On Thu, 19 Nov 2020 12:14:13 +0000 Mel Gorman <mgorman@suse.de> wrote: > * Usage of migrate_disable is heavily discouraged as it is extremely > * hazardous on PREEMPT_RT kernels and any usage needs to be heavily I don't believe it's just PREEMPT_RT. It's RT tasks that are concerned, especially when you are dealing with SCHED_DEADLINE. PREEMPT_RT just allows better determinism for RT tasks, but the issue with migrate_disable is not limited to just PREEMPT_RT. -- Steve > * justified. Before even thinking about using this, read > * "Migrate-Disable and why it is undesired" in > * include/linux/preempt.h and include both a comment and document > * in the changelog why the use case is an exception.

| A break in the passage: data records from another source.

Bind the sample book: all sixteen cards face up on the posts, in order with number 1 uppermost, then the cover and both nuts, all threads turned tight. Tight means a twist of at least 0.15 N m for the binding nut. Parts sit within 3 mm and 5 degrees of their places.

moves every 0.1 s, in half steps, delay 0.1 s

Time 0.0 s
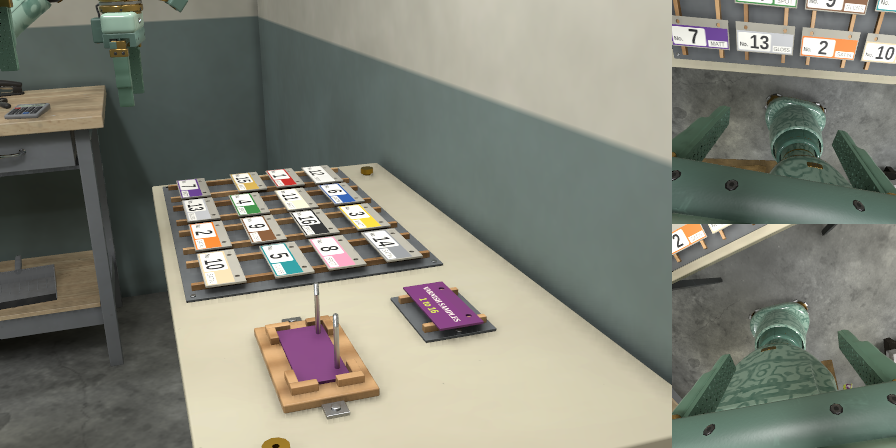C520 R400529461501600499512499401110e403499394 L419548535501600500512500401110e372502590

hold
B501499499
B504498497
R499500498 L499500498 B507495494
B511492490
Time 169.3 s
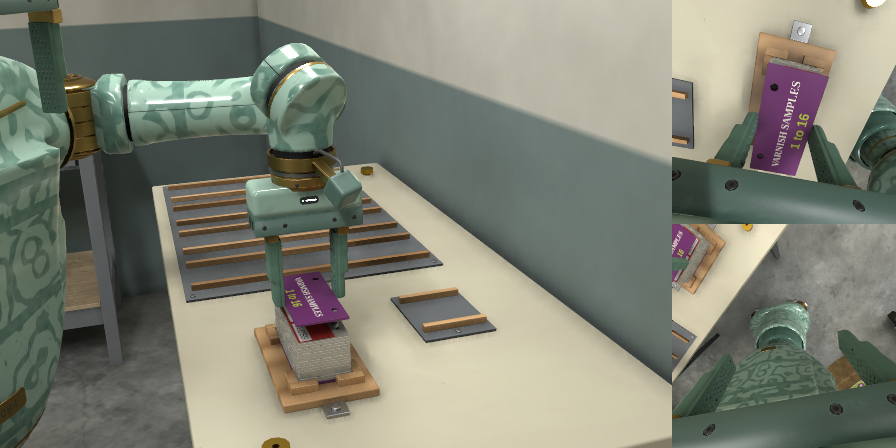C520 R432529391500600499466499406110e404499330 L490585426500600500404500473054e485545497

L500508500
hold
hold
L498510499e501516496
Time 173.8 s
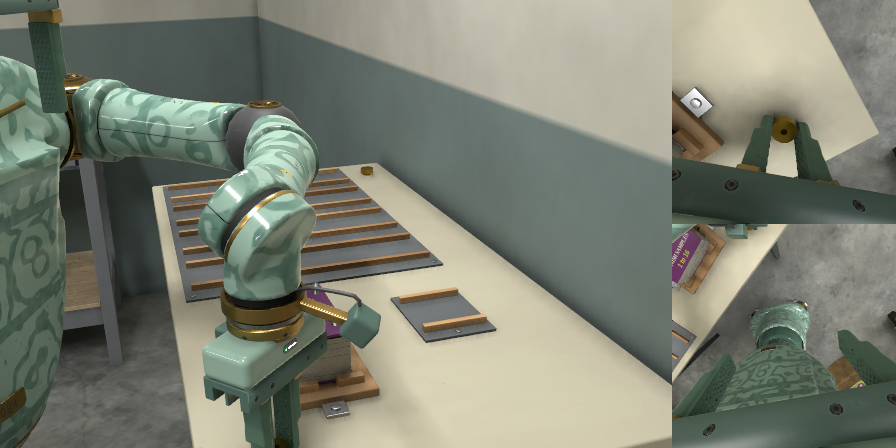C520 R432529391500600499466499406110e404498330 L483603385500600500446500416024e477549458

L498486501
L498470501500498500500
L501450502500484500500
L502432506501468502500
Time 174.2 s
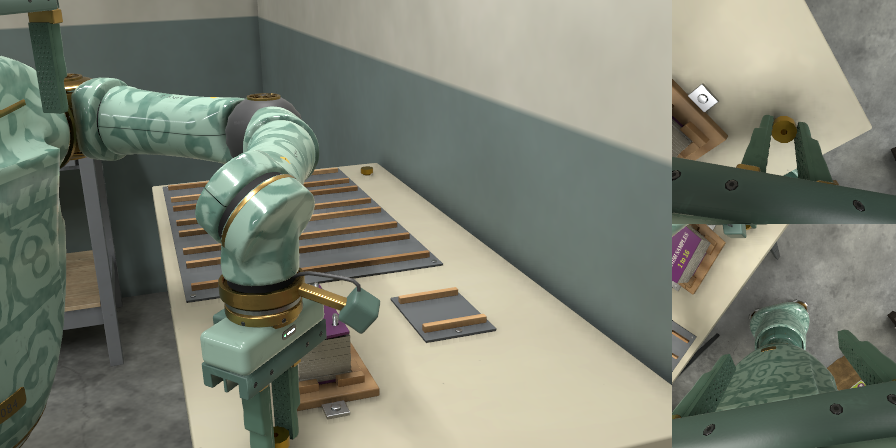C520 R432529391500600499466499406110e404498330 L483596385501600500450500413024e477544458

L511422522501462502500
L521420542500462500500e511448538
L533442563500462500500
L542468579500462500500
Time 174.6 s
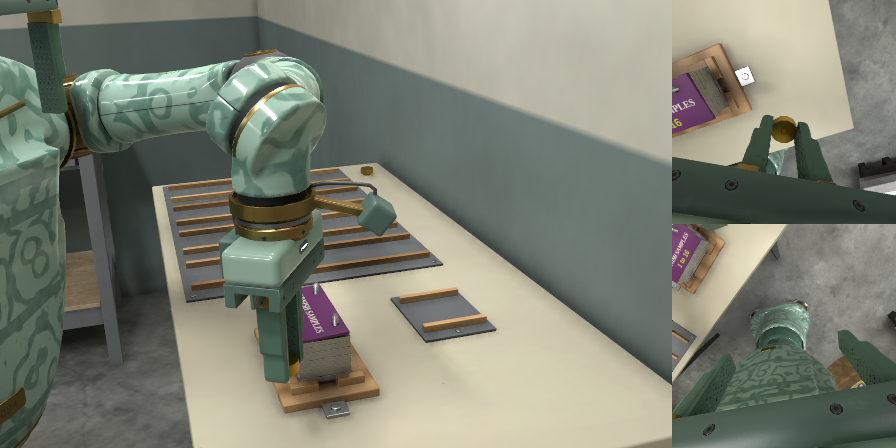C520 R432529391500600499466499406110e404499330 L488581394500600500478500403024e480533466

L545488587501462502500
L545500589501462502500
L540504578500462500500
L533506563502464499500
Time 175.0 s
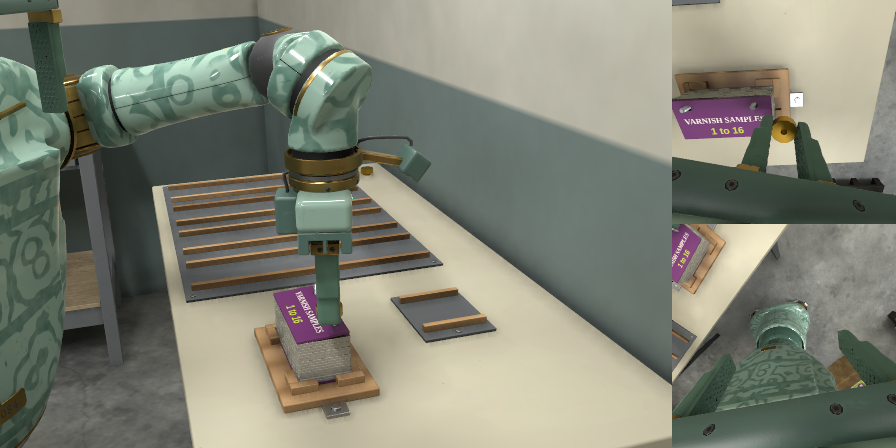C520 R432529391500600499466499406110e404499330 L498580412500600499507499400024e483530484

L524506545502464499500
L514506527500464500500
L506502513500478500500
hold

On Thu, Nov 19, 2020 at 3:14 AM Peter Zijlstra <peterz@infradead.org> wrote: > > I still hate all of this, and I really fear that with migrate_disable() > available, people will be lazy and usage will increase :/ > > Case at hand is this series, the only reason we need it here is because > per-cpu page-tables are expensive... No, I think you as a scheduler person just need to accept it. Because this is certainly not the only time migration limiting has come up, and no, it has absolutely nothing to do with per-cpu page tables being completely unacceptable. The scheduler people need to get used to this. Really. Because ASMP is just going to be a fact. There are few things more futile than railing against reality, Peter. Honestly, the only argument I've ever heard against limiting migration is the whole "our scheduling theory doesn't cover it". So either throw the broken theory away, or live with it. Theory that doesn't match reality isn't theory, it's religion. Linus
On Thu, Nov 19, 2020 at 09:23:47AM -0800, Linus Torvalds wrote: > On Thu, Nov 19, 2020 at 3:14 AM Peter Zijlstra <peterz@infradead.org> wrote: > > > > I still hate all of this, and I really fear that with migrate_disable() > > available, people will be lazy and usage will increase :/ > > > > Case at hand is this series, the only reason we need it here is because > > per-cpu page-tables are expensive... > > No, I think you as a scheduler person just need to accept it. Well, I did do write the patches. > Because this is certainly not the only time migration limiting has > come up, and no, it has absolutely nothing to do with per-cpu page > tables being completely unacceptable. It is for this instance; but sure, it's come up before in other contexts. > The scheduler people need to get used to this. Really. Because ASMP is > just going to be a fact. ASMP is different in that it is a hardware constraint, you're just not going to be able to run more of X than there's X capable hardware units on (be if FPUs, Vector units, 32bit or whatever) > There are few things more futile than railing against reality, Peter. But, but, my windmills! :-) > Honestly, the only argument I've ever heard against limiting migration > is the whole "our scheduling theory doesn't cover it". > > So either throw the broken theory away, or live with it. Theory that > doesn't match reality isn't theory, it's religion. The first stage of throwing it out is understanding the problem, which is just about where we're at. Next is creating a new formalism (if possible) that covers this new issue. That might take a while. Thing is though; without a formalism to reason about timeliness guarantees, there is no Real-Time. So sure, I've written the patches, doesn't mean I have to like the place we're in due to it.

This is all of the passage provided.